The report analyzes how the robotic market and technology developments will change the business of agriculture, enabling ultra-precision farming and helping address the key global challenges. It develops a detailed roadmap of how robotic technology will enter into different aspects of agriculture, how it will change the way farming is done and transform its value chain, how it becomes the future of agrochemicals business, and how it will modify the way we design agricultural machinery.
The report provides segmented 10-year market forecasts for several categories of agricultural robots and drones. Here are some of the highlights.
Autonomous tractors: Tractor guidance and autosteer technologies are also going mainstream thanks to improvements and cost reductions in RTK GPS technology. More than 300,000 tractors equipped with autosteer or tractor guidance will be sold in 2016, rising to more than 660,000 units per year by 2026. Unmanned autonomous tractors have also been technologically demonstrated with large-scale market introduction largely delayed not by technical issues but by regulation, high sensor costs, and the lack of farmers’ trust.
Agricultural drones: Unmanned remote-controlled helicopters have been spraying rice fields in Japan since the early 1990s. Autonomous drones have also been providing detailed aerial maps of farms, enabling farmers to take data-driven site-specific action. This development will soon enter its boom years as regulatory barriers lower and the precision farming ecosystems finally comes together. In time, the drone hardware will become commoditized and value will shift largely to data acquisition and analytics providers. Agriculture will be a major market for drones, reaching $485 million in 2026.
Robotic weeding implements: Vision-enabled robotic implements have been in commercial use for some years in organic farming. These implements follow the crop rows, identify the weeds, and aid with mechanical hoeing. The next generation of these advanced robotic implements is also in its early phase of commercial deployment. It will be using large troves of data to train its algorithms using deep learning techniques. This will become a $380 million market by 2026.

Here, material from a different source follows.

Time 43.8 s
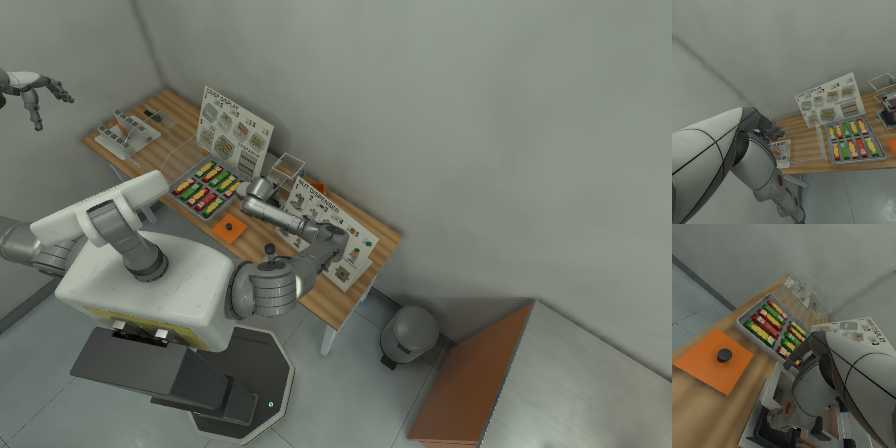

Unmanned autonomous robotic weeders and data scouts: Vision-enabled and intelligence robots are increasingly reaching navigational autonomy. These small, slow, and light robots will be autonomously roaming farms, analyzing plants, and taking specific actions, such as eliminating a weed. Already, numerous companies and groups have developed and deployed a variety of weeding robots.
Most products are in prototype or semi-commercial trail phase. The first notable sales have also taken place aimed at small multi-crop vegetable farmers. This will become $300 million market by 2026.
Fresh fruit harvesting: Despite non-fresh fruit harvesting being largely mechanized, fresh fruit picking has remained mostly out of the reach of machines or robots. Progress here has been hampered by the stringent technical requirements together with the lack of CAD models and the fragmented nature of the market putting off investment. This is, however, beginning to change, albeit slowly.